Wäschewaschen in Krasnojarsk

Nach anderthalb Tagen im Schlafwagenabteil sind wir heute morgen in Krasnojarsk vom Zug ausgespuckt worden. Die Nacht war für uns alle nicht so doll und so schleppten wir unsere sieben Sachen durch den Bahnhof auf der Suche nach einer Möglichkeit auf ein gutes Frühstück. Leider überzeugte uns das Angebot nicht und daher beschlossen wir, in die Innenstadt zu fahren und dort etwas zu finden.

Mittlerweile hatte es angefangen zu regnen und so standen wir Unterschlupf suchend im Haltestellenhäuschen und guckten bei Yandex (Russ. Google-Äquivalent), welche Buslinie für uns die richtige sei. Diesmal wollte die Bus-Schaffnerin den doppelten Preis von uns, weil wir mit unserem Gepäck unterwegs waren.

Angekommen im Kaffee-Haus trafen wir wieder auf die drei Reisenden aus der Schweiz, die auch schon im Nachtzug zwei Abteile neben uns waren. Das Kaffee-Haus hätte genau so auch in Berlin-Friedrichshain stehen können. Samt Rucksacktouristen. Hipster gibts halt überall. Deutsche Touristen auch.

Nach dem Frühstück ging es über den Jenissei zu unserer Unterkunft. Hier haben wir erstmal das Gepäck abgelegt und dann geduscht. Das letzte Mal hatten wir dazu in Kasan die Chance. Zwischendurch gabs im Zug nur die Katzenwäsche.

Ab hier gibt es zwei Versionen des weiteren Tages. Jan, Julius und Torsten zogen los, die Stadt zu erkunden. Max blieb im Hotel, um sich auszuruhen und die Wäsche zu waschen. Max funktionierte die Badewanne zum Wäschezuber um und spannte Julius‘ Wäscheleine auf dem Balkon. Jetzt trocknet alles langsam vor sich hin.

Improvisiertes Ensemble. T-Shirts hängen auf Kleiderbügeln an der Klimaanlage und auf einer selbst gespannten Wäscheleine. Im Hintergrund sind die Berge des Stolby-Nationalparks .

Am Abend trafen sich wieder alle im Hotel zu einem improvisierten Abendbrot. Anschließend planten wir noch die Wanderroute für morgen. Dann geht es in den angrenzenden Stolby-Nationalpark. Jetzt holen wir aber erstmal unser Schlafdefizit auf.

Torsten meint gerade, dass draußen die Straße gewässert wird… Sonntagabend? Komisches Land…

/mf

Während Max dankenswerter Weise sich um unsere Wäsche kümmerte, machten wir uns auf Krasnojarsk anzuschauen.
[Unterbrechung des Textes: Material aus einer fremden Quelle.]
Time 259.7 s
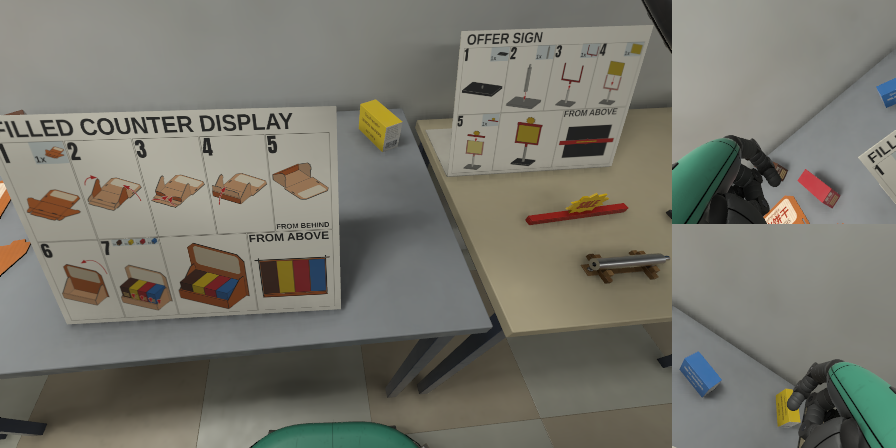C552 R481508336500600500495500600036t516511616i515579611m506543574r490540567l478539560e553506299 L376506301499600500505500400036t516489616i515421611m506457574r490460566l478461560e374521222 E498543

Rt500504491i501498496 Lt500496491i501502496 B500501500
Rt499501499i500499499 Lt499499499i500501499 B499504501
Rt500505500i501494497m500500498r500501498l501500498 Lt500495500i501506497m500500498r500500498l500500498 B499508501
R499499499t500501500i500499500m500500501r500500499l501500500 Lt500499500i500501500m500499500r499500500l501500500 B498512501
Laut dem Reiseführer ist Krasnojarsk eine der schönsten Städte Sibiriens, ich frage mich nach diesem Tag etwas wie die Stadt zu diesem Ruf kommt, ich fand es nämlich nicht so. Die Lage zwischen den Bergen mit dem gewaltigen Jenessei ist zwar beeindruckend, aber die Stadt besteht zu größtem Teil aus Plattenbauten und ansonsten ein paar Gebäuden, die in jeder Stadt der ehemaligen Sowjetunion stehen könnten. Allerdings gibt es hier und da ein paar moderne und hippe Cafés.

Revolutionsplatz mit Leninstatue
Stadtzentrum von Krasnojarsk

Nach einem Mittag in einer Bäckerei und einem kleinen Stadtbummel, statteten wir der Parkeisenbahn einen Besuch ab. Wie auch der „große“ Eisenbahnbetrieb, ist die Parkeisenbahn sehr personalintensive mit einem Schaffner pro Wagon, aber die Uniformen sitzen.

Danach machten wir uns mit einem Kleinbus auf einen Berg nördlich der Innenstadt um dort die Kapelle zu besuchen und den Blick zu genießen.

Wo man hinschaut – Plattenbauten
Kapelle auf dem Berg
Häuser auf dem Weg zur Aussicht

Dann ging es, auch etwas in Ermangelung weiterer Ideen für spannende Orte, wieder zurück ins Hotel zu Max, immerhin steckten uns ja auch drei Tage Zug in den Knochen.